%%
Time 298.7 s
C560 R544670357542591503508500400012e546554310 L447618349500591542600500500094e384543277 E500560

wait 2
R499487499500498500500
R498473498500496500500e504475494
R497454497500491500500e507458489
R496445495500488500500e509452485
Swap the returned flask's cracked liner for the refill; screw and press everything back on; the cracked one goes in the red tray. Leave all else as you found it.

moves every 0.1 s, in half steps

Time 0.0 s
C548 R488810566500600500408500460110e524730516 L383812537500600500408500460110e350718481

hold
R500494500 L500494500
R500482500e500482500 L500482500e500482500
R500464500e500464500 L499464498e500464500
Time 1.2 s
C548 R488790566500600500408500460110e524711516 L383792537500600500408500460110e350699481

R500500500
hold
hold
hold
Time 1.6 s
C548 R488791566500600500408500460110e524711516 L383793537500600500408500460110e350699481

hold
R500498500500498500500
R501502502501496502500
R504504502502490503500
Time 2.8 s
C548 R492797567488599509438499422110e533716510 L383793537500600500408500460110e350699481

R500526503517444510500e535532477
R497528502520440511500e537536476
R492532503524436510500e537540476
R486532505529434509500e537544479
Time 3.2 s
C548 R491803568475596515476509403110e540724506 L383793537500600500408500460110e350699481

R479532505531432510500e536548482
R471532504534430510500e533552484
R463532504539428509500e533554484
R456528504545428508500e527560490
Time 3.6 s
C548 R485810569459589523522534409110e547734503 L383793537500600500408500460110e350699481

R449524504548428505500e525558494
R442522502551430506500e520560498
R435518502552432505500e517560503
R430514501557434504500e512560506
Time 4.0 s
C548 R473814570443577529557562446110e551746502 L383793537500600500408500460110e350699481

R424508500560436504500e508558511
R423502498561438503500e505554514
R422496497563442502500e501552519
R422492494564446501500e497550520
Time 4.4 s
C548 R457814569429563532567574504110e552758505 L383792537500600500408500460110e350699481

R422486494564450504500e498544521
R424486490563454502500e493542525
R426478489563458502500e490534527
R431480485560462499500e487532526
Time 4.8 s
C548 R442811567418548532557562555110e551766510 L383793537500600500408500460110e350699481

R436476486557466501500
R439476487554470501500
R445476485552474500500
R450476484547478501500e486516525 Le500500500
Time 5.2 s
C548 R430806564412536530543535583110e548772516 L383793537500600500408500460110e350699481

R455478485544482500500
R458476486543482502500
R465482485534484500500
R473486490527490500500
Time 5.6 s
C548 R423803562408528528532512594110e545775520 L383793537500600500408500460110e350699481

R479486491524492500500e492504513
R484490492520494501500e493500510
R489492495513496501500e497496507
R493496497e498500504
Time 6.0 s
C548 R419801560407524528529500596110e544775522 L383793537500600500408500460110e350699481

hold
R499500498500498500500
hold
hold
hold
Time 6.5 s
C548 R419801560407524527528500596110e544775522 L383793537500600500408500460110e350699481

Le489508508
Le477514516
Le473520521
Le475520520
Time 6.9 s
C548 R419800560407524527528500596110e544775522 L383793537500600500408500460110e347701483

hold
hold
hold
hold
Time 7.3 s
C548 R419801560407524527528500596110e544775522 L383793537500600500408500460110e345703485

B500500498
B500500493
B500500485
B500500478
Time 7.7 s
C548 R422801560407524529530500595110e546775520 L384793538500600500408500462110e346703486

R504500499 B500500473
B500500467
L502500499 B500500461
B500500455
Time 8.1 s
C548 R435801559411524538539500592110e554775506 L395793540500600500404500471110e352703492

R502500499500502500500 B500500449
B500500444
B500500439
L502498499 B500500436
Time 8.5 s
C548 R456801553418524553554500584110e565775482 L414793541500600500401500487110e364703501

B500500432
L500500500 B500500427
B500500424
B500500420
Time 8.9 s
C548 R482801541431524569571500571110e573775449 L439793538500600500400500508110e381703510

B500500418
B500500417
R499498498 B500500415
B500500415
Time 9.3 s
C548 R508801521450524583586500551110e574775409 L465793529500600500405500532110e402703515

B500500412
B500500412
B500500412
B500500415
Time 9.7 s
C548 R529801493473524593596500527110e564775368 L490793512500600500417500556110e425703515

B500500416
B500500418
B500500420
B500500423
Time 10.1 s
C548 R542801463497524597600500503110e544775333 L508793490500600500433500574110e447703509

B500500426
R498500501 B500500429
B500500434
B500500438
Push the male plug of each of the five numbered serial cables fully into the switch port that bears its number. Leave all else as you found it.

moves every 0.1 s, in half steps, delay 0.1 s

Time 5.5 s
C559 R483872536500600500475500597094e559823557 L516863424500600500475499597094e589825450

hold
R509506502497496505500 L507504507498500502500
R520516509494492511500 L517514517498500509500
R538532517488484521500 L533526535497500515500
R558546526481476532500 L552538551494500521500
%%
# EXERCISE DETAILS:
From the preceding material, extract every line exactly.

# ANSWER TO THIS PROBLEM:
Time 298.7 s
C560 R544670357542591503508500400012e546554310 L447618349500591542600500500094e384543277 E500560

wait 2
R499487499500498500500
R498473498500496500500e504475494
R497454497500491500500e507458489
R496445495500488500500e509452485
Swap the returned flask's cracked liner for the refill; screw and press everything back on; the cracked one goes in the red tray. Leave all else as you found it.

moves every 0.1 s, in half steps

Time 0.0 s
C548 R488810566500600500408500460110e524730516 L383812537500600500408500460110e350718481

hold
R500494500 L500494500
R500482500e500482500 L500482500e500482500
R500464500e500464500 L499464498e500464500
Time 1.2 s
C548 R488790566500600500408500460110e524711516 L383792537500600500408500460110e350699481

R500500500
hold
hold
hold
Time 1.6 s
C548 R488791566500600500408500460110e524711516 L383793537500600500408500460110e350699481

hold
R500498500500498500500
R501502502501496502500
R504504502502490503500
Time 2.8 s
C548 R492797567488599509438499422110e533716510 L383793537500600500408500460110e350699481

R500526503517444510500e535532477
R497528502520440511500e537536476
R492532503524436510500e537540476
R486532505529434509500e537544479
Time 3.2 s
C548 R491803568475596515476509403110e540724506 L383793537500600500408500460110e350699481

R479532505531432510500e536548482
R471532504534430510500e533552484
R463532504539428509500e533554484
R456528504545428508500e527560490
Time 3.6 s
C548 R485810569459589523522534409110e547734503 L383793537500600500408500460110e350699481

R449524504548428505500e525558494
R442522502551430506500e520560498
R435518502552432505500e517560503
R430514501557434504500e512560506
Time 4.0 s
C548 R473814570443577529557562446110e551746502 L383793537500600500408500460110e350699481

R424508500560436504500e508558511
R423502498561438503500e505554514
R422496497563442502500e501552519
R422492494564446501500e497550520
Time 4.4 s
C548 R457814569429563532567574504110e552758505 L383792537500600500408500460110e350699481

R422486494564450504500e498544521
R424486490563454502500e493542525
R426478489563458502500e490534527
R431480485560462499500e487532526
Time 4.8 s
C548 R442811567418548532557562555110e551766510 L383793537500600500408500460110e350699481

R436476486557466501500
R439476487554470501500
R445476485552474500500
R450476484547478501500e486516525 Le500500500
Time 5.2 s
C548 R430806564412536530543535583110e548772516 L383793537500600500408500460110e350699481

R455478485544482500500
R458476486543482502500
R465482485534484500500
R473486490527490500500
Time 5.6 s
C548 R423803562408528528532512594110e545775520 L383793537500600500408500460110e350699481

R479486491524492500500e492504513
R484490492520494501500e493500510
R489492495513496501500e497496507
R493496497e498500504
Time 6.0 s
C548 R419801560407524528529500596110e544775522 L383793537500600500408500460110e350699481

hold
R499500498500498500500
hold
hold
hold
Time 6.5 s
C548 R419801560407524527528500596110e544775522 L383793537500600500408500460110e350699481

Le489508508
Le477514516
Le473520521
Le475520520
Time 6.9 s
C548 R419800560407524527528500596110e544775522 L383793537500600500408500460110e347701483

hold
hold
hold
hold
Time 7.3 s
C548 R419801560407524527528500596110e544775522 L383793537500600500408500460110e345703485

B500500498
B500500493
B500500485
B500500478
Time 7.7 s
C548 R422801560407524529530500595110e546775520 L384793538500600500408500462110e346703486

R504500499 B500500473
B500500467
L502500499 B500500461
B500500455
Time 8.1 s
C548 R435801559411524538539500592110e554775506 L395793540500600500404500471110e352703492

R502500499500502500500 B500500449
B500500444
B500500439
L502498499 B500500436
Time 8.5 s
C548 R456801553418524553554500584110e565775482 L414793541500600500401500487110e364703501

B500500432
L500500500 B500500427
B500500424
B500500420
Time 8.9 s
C548 R482801541431524569571500571110e573775449 L439793538500600500400500508110e381703510

B500500418
B500500417
R499498498 B500500415
B500500415
Time 9.3 s
C548 R508801521450524583586500551110e574775409 L465793529500600500405500532110e402703515

B500500412
B500500412
B500500412
B500500415
Time 9.7 s
C548 R529801493473524593596500527110e564775368 L490793512500600500417500556110e425703515

B500500416
B500500418
B500500420
B500500423
Time 10.1 s
C548 R542801463497524597600500503110e544775333 L508793490500600500433500574110e447703509

B500500426
R498500501 B500500429
B500500434
B500500438
Push the male plug of each of the five numbered serial cables fully into the switch port that bears its number. Leave all else as you found it.

moves every 0.1 s, in half steps, delay 0.1 s

Time 5.5 s
C559 R483872536500600500475500597094e559823557 L516863424500600500475499597094e589825450

hold
R509506502497496505500 L507504507498500502500
R520516509494492511500 L517514517498500509500
R538532517488484521500 L533526535497500515500
R558546526481476532500 L552538551494500521500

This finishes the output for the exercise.